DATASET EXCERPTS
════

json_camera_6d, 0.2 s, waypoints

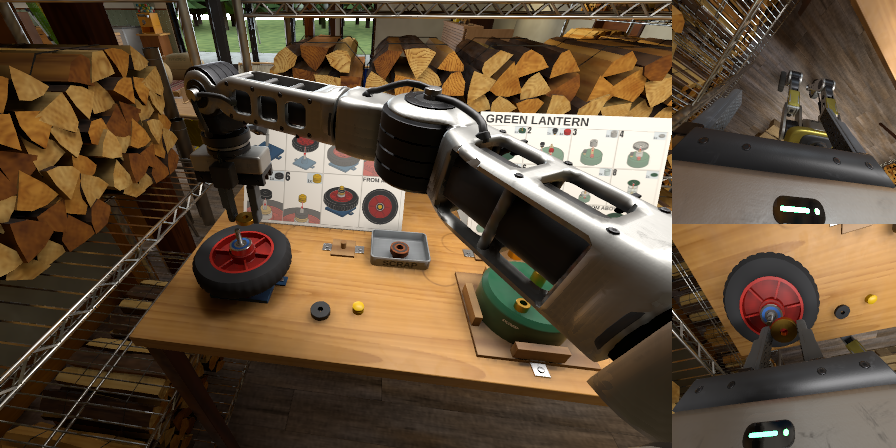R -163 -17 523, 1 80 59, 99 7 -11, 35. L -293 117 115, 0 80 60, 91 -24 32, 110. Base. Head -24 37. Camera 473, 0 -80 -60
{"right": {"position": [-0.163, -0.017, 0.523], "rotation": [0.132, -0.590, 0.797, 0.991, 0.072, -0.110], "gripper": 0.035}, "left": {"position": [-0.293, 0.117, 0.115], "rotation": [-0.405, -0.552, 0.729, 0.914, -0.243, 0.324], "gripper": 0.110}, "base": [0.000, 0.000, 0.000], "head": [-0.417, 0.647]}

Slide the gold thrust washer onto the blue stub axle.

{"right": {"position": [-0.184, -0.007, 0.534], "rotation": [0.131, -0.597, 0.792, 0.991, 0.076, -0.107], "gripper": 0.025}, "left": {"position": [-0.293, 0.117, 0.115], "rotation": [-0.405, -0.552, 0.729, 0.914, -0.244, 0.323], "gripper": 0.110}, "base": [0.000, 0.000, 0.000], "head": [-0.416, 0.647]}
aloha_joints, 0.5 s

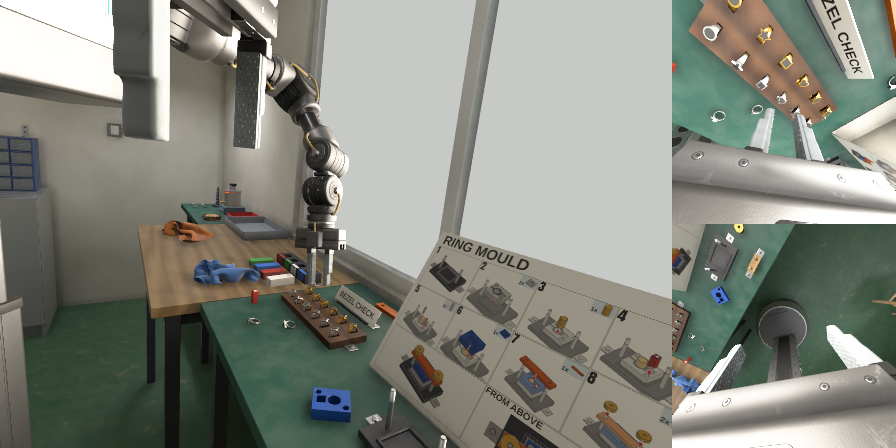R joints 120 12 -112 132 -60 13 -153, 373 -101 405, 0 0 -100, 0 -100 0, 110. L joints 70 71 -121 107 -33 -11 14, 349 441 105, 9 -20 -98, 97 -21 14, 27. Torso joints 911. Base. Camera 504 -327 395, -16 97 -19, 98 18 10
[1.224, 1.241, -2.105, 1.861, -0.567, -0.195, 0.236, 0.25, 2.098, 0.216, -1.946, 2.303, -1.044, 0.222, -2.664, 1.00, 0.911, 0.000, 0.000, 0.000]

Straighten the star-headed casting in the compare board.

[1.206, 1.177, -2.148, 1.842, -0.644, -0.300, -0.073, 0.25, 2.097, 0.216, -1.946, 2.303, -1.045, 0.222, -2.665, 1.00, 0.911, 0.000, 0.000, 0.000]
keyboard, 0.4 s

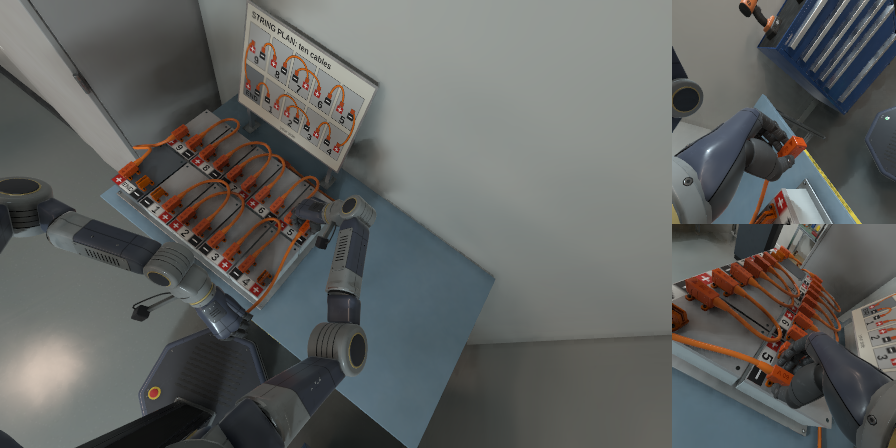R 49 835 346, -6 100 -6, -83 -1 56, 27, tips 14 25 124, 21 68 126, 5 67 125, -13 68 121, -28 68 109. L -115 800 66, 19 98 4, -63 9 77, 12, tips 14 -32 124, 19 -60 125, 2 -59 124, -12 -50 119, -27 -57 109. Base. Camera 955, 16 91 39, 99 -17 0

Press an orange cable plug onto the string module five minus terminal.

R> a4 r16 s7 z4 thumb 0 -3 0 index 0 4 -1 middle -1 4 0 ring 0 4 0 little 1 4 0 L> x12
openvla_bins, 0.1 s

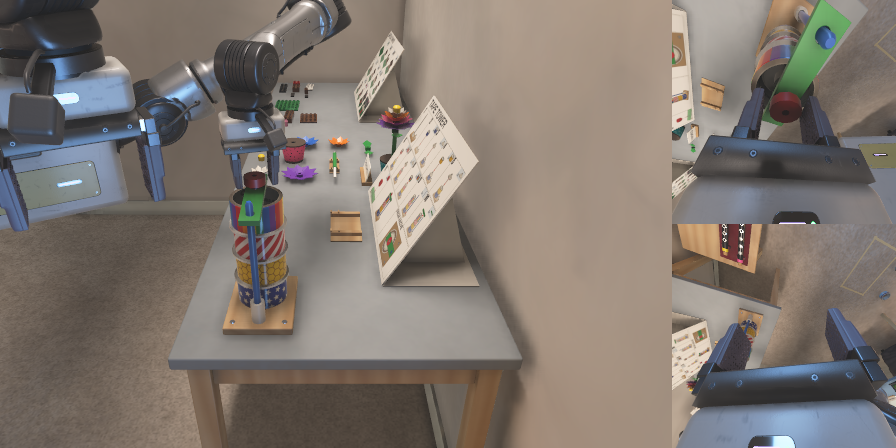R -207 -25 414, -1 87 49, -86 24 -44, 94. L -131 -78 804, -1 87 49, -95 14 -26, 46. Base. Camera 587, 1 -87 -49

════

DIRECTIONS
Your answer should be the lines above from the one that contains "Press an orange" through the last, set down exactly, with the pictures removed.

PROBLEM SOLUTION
Press an orange cable plug onto the string module five minus terminal.

R> a4 r16 s7 z4 thumb 0 -3 0 index 0 4 -1 middle -1 4 0 ring 0 4 0 little 1 4 0 L> x12
openvla_bins, 0.1 s

R -207 -25 414, -1 87 49, -86 24 -44, 94. L -131 -78 804, -1 87 49, -95 14 -26, 46. Base. Camera 587, 1 -87 -49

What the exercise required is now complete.